Замечу, мне следовало учесть, что такого рода выбор может оказаться трудным для тех, кто незнаком с романом. Ведь даже в Италии его читали не все. Кое-кто из присутствовавших на Каннском фестивале заявлял потом, что мой фильм там никто не понял. Уверен, это — преувеличение. Предполагалось, что я прибуду в Канн на официальную премьеру, но в последний момент я передумал. Дело в том, что принять приглашение меня просто вынудили. Мне не импонирует фестивальная атмосфера; мне не кажется типичной собирающаяся на такого рода события аудитория, а потому и ее реакция вряд ли могла всерьез меня чем-либо обогатить. Фестивальная публика, по-моему, гораздо больше озабочена тем, как она одета, и общим церемониальным блеском, нежели кино как таковым.

Меня спрашивают, нет ли в «Голосе Луны» проекции образов, которые я разрабатывал раньше — в «Маменькиных сынках» и «Амаркорде». Разумеется, есть некоторое сходство между маникюршей Маризой и Градиской: ведь обе связаны с одним и тем же воспоминанием. Да и сам я могу символически отождествить себя с Иво. Но этим все и ограничивается.

Меня снедает неподдельная грусть, когда Иво обнаруживает, что туфелька Маризы оказывается впору не ей одной — хуже того, многим, многим женщинам. Это симптом подступающей старости, симптом возраста вообще. Симптом зарождения цинизма. Романтическое начало в натуре Иво увядает как цветок. Отныне он уже не будет вопреки всему надеяться. Отныне он уже не сможет безоглядно доверять. В его голове будут вечно звучать голоса, задающие мелочные, неотвязные вопросы, которых не отважился бы вымолвить романтик. Ведь само существование вопросов, потребность в вопросах- не что иное как постепенный закат романтического духа.
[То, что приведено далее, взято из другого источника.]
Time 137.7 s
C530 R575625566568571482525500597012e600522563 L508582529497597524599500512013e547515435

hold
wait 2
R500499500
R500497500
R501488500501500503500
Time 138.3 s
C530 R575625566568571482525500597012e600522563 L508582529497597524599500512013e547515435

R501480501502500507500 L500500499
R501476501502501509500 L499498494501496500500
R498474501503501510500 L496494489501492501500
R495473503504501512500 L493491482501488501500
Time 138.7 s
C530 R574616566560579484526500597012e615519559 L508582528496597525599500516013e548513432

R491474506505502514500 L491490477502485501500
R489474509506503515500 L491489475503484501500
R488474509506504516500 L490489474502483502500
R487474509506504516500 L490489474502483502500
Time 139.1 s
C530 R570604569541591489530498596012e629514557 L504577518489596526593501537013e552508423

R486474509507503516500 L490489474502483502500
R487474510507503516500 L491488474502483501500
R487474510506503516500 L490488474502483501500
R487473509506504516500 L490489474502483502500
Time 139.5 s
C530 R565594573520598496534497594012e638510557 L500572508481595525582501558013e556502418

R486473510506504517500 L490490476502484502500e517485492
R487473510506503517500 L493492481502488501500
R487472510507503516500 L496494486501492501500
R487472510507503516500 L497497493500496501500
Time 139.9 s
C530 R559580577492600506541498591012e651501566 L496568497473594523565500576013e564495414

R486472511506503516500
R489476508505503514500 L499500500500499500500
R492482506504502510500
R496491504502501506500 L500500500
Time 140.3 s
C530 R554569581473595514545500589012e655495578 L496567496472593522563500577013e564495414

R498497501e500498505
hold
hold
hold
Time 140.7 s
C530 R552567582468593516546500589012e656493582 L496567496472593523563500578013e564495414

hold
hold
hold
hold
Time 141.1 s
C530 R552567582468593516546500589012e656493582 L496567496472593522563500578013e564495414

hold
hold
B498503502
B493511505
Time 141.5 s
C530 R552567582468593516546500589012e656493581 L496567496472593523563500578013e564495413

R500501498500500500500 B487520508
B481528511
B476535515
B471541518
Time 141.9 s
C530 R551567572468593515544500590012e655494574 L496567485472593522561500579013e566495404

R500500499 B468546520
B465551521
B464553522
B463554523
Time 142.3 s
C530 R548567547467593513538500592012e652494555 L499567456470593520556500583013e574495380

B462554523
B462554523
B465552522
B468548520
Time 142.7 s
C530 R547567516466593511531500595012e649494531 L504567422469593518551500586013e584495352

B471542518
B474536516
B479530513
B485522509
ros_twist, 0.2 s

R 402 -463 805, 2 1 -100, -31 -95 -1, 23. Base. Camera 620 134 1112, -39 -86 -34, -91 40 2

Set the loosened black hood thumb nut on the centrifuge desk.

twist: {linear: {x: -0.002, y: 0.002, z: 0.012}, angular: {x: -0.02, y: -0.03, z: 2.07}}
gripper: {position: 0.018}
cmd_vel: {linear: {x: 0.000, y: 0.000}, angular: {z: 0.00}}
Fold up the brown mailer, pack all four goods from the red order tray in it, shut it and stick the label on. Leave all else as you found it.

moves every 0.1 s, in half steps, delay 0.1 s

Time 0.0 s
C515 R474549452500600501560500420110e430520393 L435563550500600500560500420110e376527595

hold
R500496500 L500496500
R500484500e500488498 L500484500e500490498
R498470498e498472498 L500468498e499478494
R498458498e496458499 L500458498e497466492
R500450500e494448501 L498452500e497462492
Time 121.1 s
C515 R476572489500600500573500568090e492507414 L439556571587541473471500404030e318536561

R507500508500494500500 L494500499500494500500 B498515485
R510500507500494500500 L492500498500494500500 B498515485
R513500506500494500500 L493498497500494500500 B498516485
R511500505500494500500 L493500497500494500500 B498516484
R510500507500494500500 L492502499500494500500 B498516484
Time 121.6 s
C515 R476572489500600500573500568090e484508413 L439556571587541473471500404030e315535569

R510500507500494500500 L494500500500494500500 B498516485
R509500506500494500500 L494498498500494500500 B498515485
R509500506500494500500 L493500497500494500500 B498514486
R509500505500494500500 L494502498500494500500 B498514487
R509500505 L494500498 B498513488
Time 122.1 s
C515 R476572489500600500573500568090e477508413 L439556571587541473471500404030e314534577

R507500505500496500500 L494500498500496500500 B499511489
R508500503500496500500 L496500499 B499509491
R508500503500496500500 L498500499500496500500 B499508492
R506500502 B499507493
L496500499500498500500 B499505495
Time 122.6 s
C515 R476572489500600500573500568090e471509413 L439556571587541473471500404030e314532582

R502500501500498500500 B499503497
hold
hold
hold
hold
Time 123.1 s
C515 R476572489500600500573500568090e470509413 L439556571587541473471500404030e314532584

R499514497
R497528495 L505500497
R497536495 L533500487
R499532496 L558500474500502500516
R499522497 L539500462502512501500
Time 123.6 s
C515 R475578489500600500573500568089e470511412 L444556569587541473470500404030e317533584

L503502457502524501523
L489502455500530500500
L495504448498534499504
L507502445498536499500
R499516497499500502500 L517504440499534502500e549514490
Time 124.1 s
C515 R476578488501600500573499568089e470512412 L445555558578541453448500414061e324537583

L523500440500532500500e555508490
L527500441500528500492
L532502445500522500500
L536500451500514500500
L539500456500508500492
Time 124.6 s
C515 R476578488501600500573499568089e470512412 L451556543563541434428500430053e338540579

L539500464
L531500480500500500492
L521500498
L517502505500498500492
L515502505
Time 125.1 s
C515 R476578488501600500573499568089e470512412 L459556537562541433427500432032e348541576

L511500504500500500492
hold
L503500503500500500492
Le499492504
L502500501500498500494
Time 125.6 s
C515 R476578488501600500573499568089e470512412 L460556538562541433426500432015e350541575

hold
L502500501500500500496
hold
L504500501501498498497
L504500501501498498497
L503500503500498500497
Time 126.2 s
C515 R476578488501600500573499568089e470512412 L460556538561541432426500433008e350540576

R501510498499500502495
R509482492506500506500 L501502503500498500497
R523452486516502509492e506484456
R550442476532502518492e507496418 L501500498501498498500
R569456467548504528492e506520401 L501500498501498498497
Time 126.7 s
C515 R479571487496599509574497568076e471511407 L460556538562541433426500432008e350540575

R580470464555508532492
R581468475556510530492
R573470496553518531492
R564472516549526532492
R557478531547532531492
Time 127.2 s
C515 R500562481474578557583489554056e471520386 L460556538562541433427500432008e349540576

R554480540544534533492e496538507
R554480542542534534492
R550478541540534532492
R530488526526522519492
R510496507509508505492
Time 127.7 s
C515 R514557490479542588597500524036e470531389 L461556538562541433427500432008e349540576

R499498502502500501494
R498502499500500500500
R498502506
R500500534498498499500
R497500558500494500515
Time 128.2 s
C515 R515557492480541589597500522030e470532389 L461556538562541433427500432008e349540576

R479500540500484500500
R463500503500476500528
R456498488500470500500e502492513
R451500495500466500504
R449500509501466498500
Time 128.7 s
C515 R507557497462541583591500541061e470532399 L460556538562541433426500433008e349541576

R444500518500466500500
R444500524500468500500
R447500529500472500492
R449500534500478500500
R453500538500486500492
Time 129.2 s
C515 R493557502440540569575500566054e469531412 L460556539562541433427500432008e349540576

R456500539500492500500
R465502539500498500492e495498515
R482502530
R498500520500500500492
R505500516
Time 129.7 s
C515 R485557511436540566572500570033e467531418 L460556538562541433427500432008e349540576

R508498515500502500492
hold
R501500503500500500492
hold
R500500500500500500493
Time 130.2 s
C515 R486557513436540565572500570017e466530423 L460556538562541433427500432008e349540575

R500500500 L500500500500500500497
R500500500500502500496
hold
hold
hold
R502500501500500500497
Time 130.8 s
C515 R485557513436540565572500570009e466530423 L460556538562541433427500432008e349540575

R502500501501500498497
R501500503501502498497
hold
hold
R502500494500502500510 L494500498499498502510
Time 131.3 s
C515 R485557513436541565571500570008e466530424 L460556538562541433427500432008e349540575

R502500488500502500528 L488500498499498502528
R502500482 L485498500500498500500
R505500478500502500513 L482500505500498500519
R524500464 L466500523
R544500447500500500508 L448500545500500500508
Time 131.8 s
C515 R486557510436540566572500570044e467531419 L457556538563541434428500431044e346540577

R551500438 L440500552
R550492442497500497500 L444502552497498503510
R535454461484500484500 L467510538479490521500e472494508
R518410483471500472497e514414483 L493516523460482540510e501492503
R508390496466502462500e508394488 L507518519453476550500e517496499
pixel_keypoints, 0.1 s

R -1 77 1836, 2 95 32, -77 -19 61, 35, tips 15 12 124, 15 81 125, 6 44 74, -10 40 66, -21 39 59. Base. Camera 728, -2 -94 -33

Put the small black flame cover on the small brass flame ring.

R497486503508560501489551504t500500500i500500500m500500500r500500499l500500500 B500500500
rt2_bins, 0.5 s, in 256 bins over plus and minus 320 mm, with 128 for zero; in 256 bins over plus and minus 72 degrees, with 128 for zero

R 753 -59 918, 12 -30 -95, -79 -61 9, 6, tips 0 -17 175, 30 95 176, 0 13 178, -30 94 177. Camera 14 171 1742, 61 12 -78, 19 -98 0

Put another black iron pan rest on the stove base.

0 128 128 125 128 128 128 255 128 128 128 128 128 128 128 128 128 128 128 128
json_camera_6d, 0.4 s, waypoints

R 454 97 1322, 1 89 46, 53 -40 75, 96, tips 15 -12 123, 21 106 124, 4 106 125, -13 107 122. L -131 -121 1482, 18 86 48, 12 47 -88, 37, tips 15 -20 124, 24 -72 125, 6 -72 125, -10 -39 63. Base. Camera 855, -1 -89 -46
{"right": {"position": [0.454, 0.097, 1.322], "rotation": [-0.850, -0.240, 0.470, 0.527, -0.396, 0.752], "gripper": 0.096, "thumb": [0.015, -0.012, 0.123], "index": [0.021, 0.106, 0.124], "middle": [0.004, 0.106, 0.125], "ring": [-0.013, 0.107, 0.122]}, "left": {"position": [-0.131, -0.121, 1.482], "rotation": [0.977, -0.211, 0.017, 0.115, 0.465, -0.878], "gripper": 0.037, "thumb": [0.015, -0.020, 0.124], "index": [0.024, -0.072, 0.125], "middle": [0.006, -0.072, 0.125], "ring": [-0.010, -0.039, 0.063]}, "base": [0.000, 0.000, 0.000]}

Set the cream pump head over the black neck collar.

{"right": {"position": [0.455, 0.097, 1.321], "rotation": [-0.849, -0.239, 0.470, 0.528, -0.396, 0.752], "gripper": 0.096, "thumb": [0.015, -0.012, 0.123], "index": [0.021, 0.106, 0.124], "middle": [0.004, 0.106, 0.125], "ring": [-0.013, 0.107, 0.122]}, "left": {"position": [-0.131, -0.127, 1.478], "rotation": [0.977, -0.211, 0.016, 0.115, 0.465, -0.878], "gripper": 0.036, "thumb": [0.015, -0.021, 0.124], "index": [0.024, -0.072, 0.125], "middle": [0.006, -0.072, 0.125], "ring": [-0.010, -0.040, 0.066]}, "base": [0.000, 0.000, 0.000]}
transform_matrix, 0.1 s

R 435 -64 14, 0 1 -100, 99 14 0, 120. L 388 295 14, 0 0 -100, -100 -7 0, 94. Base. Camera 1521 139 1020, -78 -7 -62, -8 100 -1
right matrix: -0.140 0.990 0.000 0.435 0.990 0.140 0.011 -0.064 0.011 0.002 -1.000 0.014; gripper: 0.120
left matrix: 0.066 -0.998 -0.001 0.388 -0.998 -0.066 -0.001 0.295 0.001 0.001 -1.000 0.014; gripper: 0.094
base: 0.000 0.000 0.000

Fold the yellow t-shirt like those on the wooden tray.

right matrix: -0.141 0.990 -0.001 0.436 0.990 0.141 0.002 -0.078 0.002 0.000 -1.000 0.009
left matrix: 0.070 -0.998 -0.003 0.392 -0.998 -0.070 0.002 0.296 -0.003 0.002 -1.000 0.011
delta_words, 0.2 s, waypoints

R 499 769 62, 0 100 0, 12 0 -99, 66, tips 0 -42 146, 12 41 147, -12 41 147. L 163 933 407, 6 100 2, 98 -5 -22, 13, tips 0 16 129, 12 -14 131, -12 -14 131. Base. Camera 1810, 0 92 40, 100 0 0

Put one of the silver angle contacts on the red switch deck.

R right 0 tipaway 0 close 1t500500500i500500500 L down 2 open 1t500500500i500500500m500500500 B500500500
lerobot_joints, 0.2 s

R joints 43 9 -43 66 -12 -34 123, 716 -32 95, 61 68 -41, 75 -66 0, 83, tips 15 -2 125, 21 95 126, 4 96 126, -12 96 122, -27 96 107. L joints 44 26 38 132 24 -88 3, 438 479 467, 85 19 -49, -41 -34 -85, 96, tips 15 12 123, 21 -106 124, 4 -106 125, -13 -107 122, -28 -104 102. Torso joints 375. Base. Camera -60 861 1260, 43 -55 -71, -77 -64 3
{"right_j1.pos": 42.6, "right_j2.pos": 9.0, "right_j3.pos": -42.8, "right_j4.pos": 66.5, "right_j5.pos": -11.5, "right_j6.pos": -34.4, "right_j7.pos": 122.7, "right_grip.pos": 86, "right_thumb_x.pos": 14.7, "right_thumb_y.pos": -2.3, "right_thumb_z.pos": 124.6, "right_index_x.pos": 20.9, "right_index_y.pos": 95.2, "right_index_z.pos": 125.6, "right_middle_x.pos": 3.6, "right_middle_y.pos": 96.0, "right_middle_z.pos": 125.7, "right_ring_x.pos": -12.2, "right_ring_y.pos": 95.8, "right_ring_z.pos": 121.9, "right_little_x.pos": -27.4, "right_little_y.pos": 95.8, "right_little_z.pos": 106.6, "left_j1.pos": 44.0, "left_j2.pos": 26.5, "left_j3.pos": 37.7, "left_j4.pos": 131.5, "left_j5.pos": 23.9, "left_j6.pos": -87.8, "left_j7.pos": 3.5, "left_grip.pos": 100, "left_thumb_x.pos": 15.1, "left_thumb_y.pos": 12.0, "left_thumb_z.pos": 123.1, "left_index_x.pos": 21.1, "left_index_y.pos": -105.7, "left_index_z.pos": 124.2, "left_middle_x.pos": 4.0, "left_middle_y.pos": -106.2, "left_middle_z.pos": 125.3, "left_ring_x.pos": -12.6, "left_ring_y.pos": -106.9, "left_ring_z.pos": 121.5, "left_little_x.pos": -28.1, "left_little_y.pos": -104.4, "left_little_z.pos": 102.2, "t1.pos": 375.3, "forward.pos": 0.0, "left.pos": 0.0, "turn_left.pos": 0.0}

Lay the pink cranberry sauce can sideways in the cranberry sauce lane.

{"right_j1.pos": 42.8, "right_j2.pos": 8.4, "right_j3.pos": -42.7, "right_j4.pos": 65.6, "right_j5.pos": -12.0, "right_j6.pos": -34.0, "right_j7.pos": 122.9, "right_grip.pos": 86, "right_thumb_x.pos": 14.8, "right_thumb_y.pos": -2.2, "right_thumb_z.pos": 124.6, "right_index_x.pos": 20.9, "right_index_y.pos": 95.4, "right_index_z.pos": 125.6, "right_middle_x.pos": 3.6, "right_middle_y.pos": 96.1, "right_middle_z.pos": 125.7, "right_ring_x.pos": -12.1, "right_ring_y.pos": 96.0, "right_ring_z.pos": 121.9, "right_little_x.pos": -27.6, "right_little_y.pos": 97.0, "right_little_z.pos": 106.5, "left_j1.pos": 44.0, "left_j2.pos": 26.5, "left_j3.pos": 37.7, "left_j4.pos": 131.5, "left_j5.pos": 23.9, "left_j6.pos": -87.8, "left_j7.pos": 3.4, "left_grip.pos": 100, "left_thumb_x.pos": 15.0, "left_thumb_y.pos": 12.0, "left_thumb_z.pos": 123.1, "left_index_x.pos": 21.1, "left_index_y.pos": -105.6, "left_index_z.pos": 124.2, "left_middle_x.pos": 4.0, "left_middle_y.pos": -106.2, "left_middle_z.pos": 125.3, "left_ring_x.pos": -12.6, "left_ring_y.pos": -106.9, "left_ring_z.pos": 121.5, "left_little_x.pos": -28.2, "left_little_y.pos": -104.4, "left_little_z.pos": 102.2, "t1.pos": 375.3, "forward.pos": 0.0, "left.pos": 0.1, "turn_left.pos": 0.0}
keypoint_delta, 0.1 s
Старость несет в себе немало общего с юностью, только вот будущее сулит ей куда меньше.

Поскольку миру мой фильм не пришелся по вкусу, мне надлежит относиться к нему еще теплее. Ведь это минимум, на который вправе рассчитывать мой бедный ребенок.

Провал вашего фильма — нечто вроде импотенции. Он обескураживает. Несколько провалов подряд — и от вашей Уверенности в себе ничего не остается, и вам еще труднее питать надежды на будущие победы. Творческое поражение, подобно импотенции, может превратиться в хронический недуг. В результате перестаешь даже пытаться. Испытываешь соблазн обвинить в собственной беде кого-то еще, но в глубине души винишь самого себя.

У меня нет ощущения, что я так уж упрям; вернее сказать, мне не хотелось бы так думать, ибо упрямство, на мой взгляд, граничит с глупостью и иррациональностью. Однако я знаю: силой сдвинуть с места меня нельзя, а если кто-нибудь все же попытается, я просто усядусь на землю и откажусь пошевелиться — в точности так же, как, по словам моей матери, сделал в два года от роду: сел посреди людной улицы в Римини, так что все прохожие вынуждены были меня обходить. В конце концов меня то ли оттащили, то ли унесли прочь. Мать говорила, что она тогда со стыда сгорела. Зная и понимая ее, как я научился с годами, можно не сомневаться: так оно и было. Ей всегда было важно, что подумают о ней другие.

Для нее было нелегкой задачей помочь мне отыскать в жизни счастье: ведь она и своего найти не сумела. И я решил для себя, что не стану жить по чужим рецептам и установкам. И — не отступил от этого решения. Что, разумеется, не означает, что мне не больно, когда меня осыпают упреками.

Подчас, уступая давлению извне, мне приходилось действовать себе в ущерб в профессиональном плане. Да и в личной жизни мне никогда не нравилось, когда меня понуждали сделать то или другое, хотя женщинам, со свойственным им обманчиво мягким подходом, порой это удавалось. Задним числом, разумеется, я возмущался и негодовал, когда обнаруживал подвох. Но никогда не мог рассердиться на то, что становилось итогом бесхитростной и простодушной просьбы. Такого рода простодушие присуще Джульетте. Хитрость и обман органически чужды ее натуре; максимум на что она способна пойти — это угостить меня вечером своим фирменным спагетти, прежде чем задать трудный вопрос.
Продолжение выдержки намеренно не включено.